7-3 決裂の時

 勲矢さんが、車道からタイルの敷かれた道に上がる。


 まるで旧友に会うかのように、組長さんに軽く手を上げて挨拶をした。


「これはこれは稲葉組長。私なんかに会うために、先回りまでして頂いて誠に有難うございます。私の行先がよく分かりましたね、と言いたいところですが、今日はここの一番広い会場を押さえていましたから、少し調べれば足が付きますよね。色々隠蔽はしましたが、今日の今日までバレなかったのは、本当に助かりましたよ。組員の皆さんもご苦労様でした。煽り運転はやめた方が賢明ですよ。妨害運転罪が適用されますからね今は」


 誰も返事をしない。鉄仮面を被ったように、組員たちは眉一つ動かさなかった。


 すぐに勲矢さんを取り押さえようともしない。人目があるせいだろう。


 組長さんが渋面で言う。


「随分と余裕じゃねえか勲矢。尻尾巻いて海外に飛んだとばかり踏んでいたが、ケジメを付ける覚悟くらいはありそうだな」

「覚悟なんてしていませんし、する必要すらないでしょう。私が稲葉組長のもとへ直接頭を下げに来ているのならまだしも、今回は近藤組が私を必死に追跡したからこそ、こうしてお会いするに至ったわけです。会いたくて会っているのではありません」

「寂しいこと言うなよ勲矢。長年ビジネス関係を築いてきた仲だ。

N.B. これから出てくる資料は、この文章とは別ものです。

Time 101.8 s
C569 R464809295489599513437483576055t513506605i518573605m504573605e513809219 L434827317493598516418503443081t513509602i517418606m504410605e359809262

介錯くらいはしてやるつもりではいるんだぜ俺は」

「どうあがいても、私を殺したいのですね」

「殺したいんじゃない。殺さなければならねぇんだ。問題の始末にゃ責任を負う存在が必要なことくらい理解してんだろ。そのお役目がてめぇに回ってきたってだけだ。マスコミも、酒の入ったチンピラみたいに喚き立ててやがる。余計な情報にまで首を突っ込みだすのも時間の問題だ。おめぇの名前にだって、いずれ到達する」

「近藤組との因果関係をそぎ落とすために、予め私の存在を消しておこうという訳ですか」

「遅ぇんだよ。ニュースが流れた時点で気付け」

「気付いてはいましたよ。いずれマスコミが私に辿りつくことも、理人くんの存在をほのめかせれば、マスコミ連中の興味が引けることもね。そうすれば、いずれは近藤組の悪事も露見する」

「てめぇ、よもや」

「理解が遅かったのは稲葉組長の方だったようですね。情報をマスコミにリークさせたのは、他でもない私ですから」


 組長さんが、奥歯で苦虫をすり潰したような形相で恫喝する。


「相当死にてェらしいなァ小僧、とっととその首を差し出せや裏切り者がよぉッ」


 心底意外そうに、勲矢さんが相槌を打つ。


「所詮はヤクザの頭だったようですね。私の想像力が至らなかったようで、稲葉組長の認知機能が衰えている点にまで気が回りませんでした。心中深くご察し申し上げます」

「おちょくってんのか勲矢ぁ、何を企んでやがる」

「何も。私も人の親ですから、今までの騒動を振り返ってみて、首魁に恨み言の一つや二つくらいぶつけてみたいと愚考してみたまでです」

「今ここで俺の顔に唾を吐いて、てめぇになんの得があるってんだ」

「損得を勘案できるくらいには、ボケてなさそうで安心しました。しかしですね稲葉組長、私はこうお伝えしたはずです。恨み言の一つや二つぶつけてみたいと。一人分や二人分と申し上げた方が分かりやすいでしょうか。私は前座でしかないんですよ」


 僕と外を仕切っていたドアが、勲矢さんの手で真横にスライドされる。


 組長さんは腹にイチモツを食らったような面持ちで、車の中から現れた僕に注視した。


 車窓にはスモークがかかっている。僕が一緒に乗車しているとは、察していなかったらしい。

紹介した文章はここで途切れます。